然而,习近平无论怎样卖力地反腐,从民间和国际社会获得的掌声却越来越少。中国民众逐渐抱着一种“事不关己,高高挂起”的心态,像读通俗小说和狗血电视连续剧一样,读官方媒体上报道的一桩桩惊天大案,比如从徐才厚家查抄的一吨计算的现金和黄金,人们不是厌恶,而是羨慕。自习近平发起反腐运动以来,从前政治局常委和前中央军委副主席级别的“大老虎”到作为基层官员的“苍蝇”纷纷落网,但腐败在中国仍然“野火烧不尽,春风吹又生”。根本原因在於,中国的腐败是一个制度性的问题,习近平在大肆宣扬反腐成就的同时,却不敢回应西方媒体公佈的他本人家族的巨额财富孰真孰假——如果习近平不愿大义灭亲,中国就不可能变成一个清廉国家。
习近平不可能战胜腐败,原因有以下五个。
首先,贪腐是普遍性的。从中央到地方,从北京到帝国边缘的新疆、西藏等地区,简直就是“无官不贪”。从党和国家领导人到部级、省级一直再到乡级和村级,整个官僚系统就是一个欲壑难填的窃贼团伙。只要进入官僚体系,没有人可以“置身贪外”,很多地区和行业的腐败案件都是“一荣俱荣、一损俱损”的、“塌方式”的情形。不愿贪腐的官员,很快就会被同侪排挤出局,因为他的不贪腐构成了对贪腐群体的巨大威胁.

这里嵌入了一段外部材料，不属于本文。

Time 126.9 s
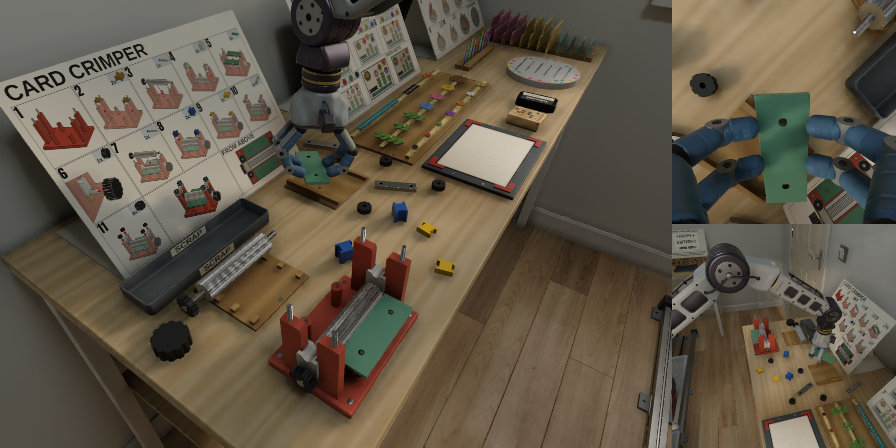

其次,贪腐是制度性的。从人事制度来看,干部的提拔主要靠关系,各级干部的选拨有明显的裙带关系.贪腐也是经济发展的最基本动力。中共官员所信奉的金科玉律是,人不为己天诛地灭。他们把地方经济搞上去的根本动力,一方面是共产党作为衡量标准的政绩,这个政绩决定着他们的政治前途。另一方面,只有把地方经济的蛋糕做大,他们才可以有更大贪腐空间.在此意义上,贪腐是近二十余年来创造中国经济奇迹的关键所在。
第三,中国官场有一个“卖身做家奴”的说法,即低级干部要往上爬,只有给其直接上级做家奴。从反腐机制来看,当局只是靠“中央纪律检查委员会”这种自查制度,却连官员登记财产的“阳光法”都不能出台。不制定“阳光法”就是为了保护一大批现在不法拥有财富的官员.从经济体制来看,代表社会主义特点的大型国有企业,几乎被“红二代”掌控,不计其数的国有资产被他们鲸吞。

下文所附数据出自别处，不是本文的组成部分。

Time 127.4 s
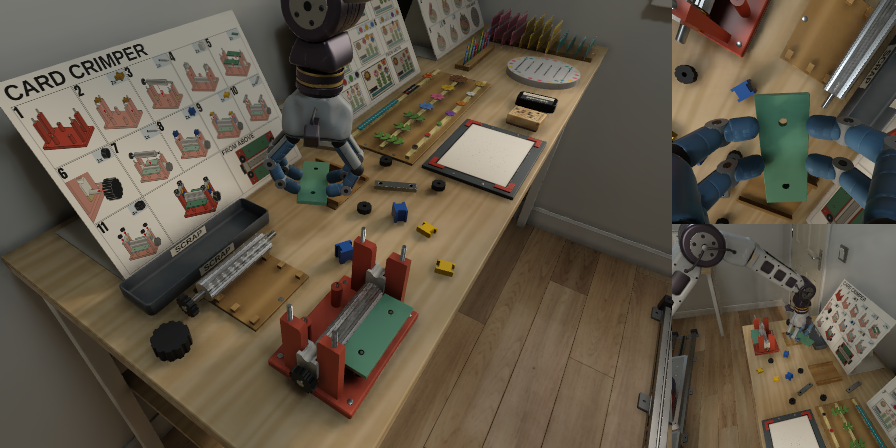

第四,贪腐是社会性的。贪腐无处不在,社会已经形成一个以各种职务优势而产生的贪腐文化。凡有权力的都要用尽、用光、用到极致。医生、幼儿园老师、大中小学老师本来是比较有尊严的职业,都已沦落为腐败的重灾区.那些没有权力或职务优势的,则设法去买、去骗、去偷、去抢。中国人看到腐败官员落马的新闻报道,往往会见怪不怪、麻木不仁地说:“如果我在那个位置上,也会跟他一样。”
第五,中国的贪腐有军队的保驾护航,有公安、法院、检察院、武警、国安和国保等所有强力部门的参与和支持,还有电视台、报纸、网站等文宣机构为其唱假和掩盖.腐败分子形成一个漫长的“利益攸关者”的链条,“官官相护”也就成为一种必然现象。在一党垄断所有权力的一元体制下,根本不可能设立像香港的廉政公署那样的机构,可以对腐败进行独立自主的调查。

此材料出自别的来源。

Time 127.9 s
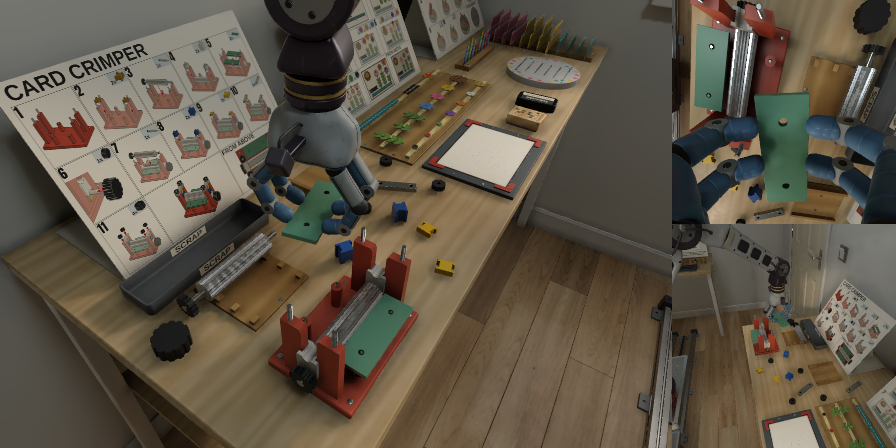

今日中国的盗贼政体与传统的皇权制度有很大的差别.过去的皇权体制虽然也有普遍的贪腐问题,但那是大臣瞒着皇帝的私下勾当。皇帝是天子,朕即国家,“普天之下,莫非王土;率土之滨,莫非王臣”,既然是“家天下”体制,皇帝大都不愿将天下弄得千疮百孔、民不聊生。大部分的皇帝都没有必要亲自敛财,即便是暴君的贪婪,也大都侷限在大兴土木修建宫廷和陵墓方面。更何况,暴君多少受到士大夫阶层以及天道观念的约束。与之相比,今天中国的政治模式,是寡头集团换届轮换制,他们必须在有限的任期内获取最大的经济利益,所谓“有权不用,过期作废”。他们的贪腐是争先恐后、奋不顾身的,甚至直接利用国家机器公然掠夺国民财产.另外,古代的皇帝自认为是“一统天下”,当然不会将财富转移到海外去隐藏起来。而今天中共的那些高官显贵,个个没有安全感,早就安排好退路,让家人移民海外,并将不义之财转移到“万恶的资本主义国家”。
中国今天的盗贼政体也与当年菲律宾马科斯政权的贪腐政治以及其他发展中国家的腐败不一样。当年,菲律宾马科斯的独裁统治被称之为“盗贼政府”,但那仅仅是马科斯家族和一个数量有限的弄臣群体的问题,比如模特儿出身的马科斯夫人拥有数千双昂贵的高跟鞋。但菲律宾整个国家远没有烂到中国今天的地步,菲律宾的天主教会充当了道德权威和监督者的角色,而中国政府长期实行宗教迫害政策,使中国没有一个强有力的宗教团体可以对政府的腐败发出批评之声。
在全球腐败国家排行榜上,中国与俄国不相上下、你追我赶.那么,习近平家族掠夺的国家财富,有没有普京家族多呢?习近平家族的财富状况,更加隐蔽、更加神秘。即便精明能干的普京研究者达维沙转而研究习近平家族的财富状况,恐怕也很难得出一个类似普京拥有的四百亿美金的具体数字来。《纽约时报》记者经过多年追踪和调查,才梳理出万达集团的王健林和阿里巴巴的马云这两个中国巨富的暴富轨迹,并揭示出隐藏在他们背后的包括习近平家族在内的太子党集团的股权结构。习近平家族在这两个航空母舰般的财团中,拥有数十亿美金的股票,而这只是其财富的冰山一角。
无论是普京还是习近平,都不能阻挡席卷全球的、浩浩荡荡的民主浪潮。俄国历史学家祖博夫指出,俄罗斯目前正处在巨大变革的前夜:“俄罗斯目前的处境是严重危机.俄罗斯旧有的思维观念和苏联遗产导致对外侵略、战争和沈重的经济负担。因此,如果不改变自己,不变革,俄罗斯就无法走出这个困境。所以,我们目前恰好就处在一场巨变的前夕。俄罗斯在未来的几年,甚至更短的时间内,伴随着政权更替,俄罗斯的政治和社会生活都将发生巨大变化。”这一段话,说的也是今天的中国。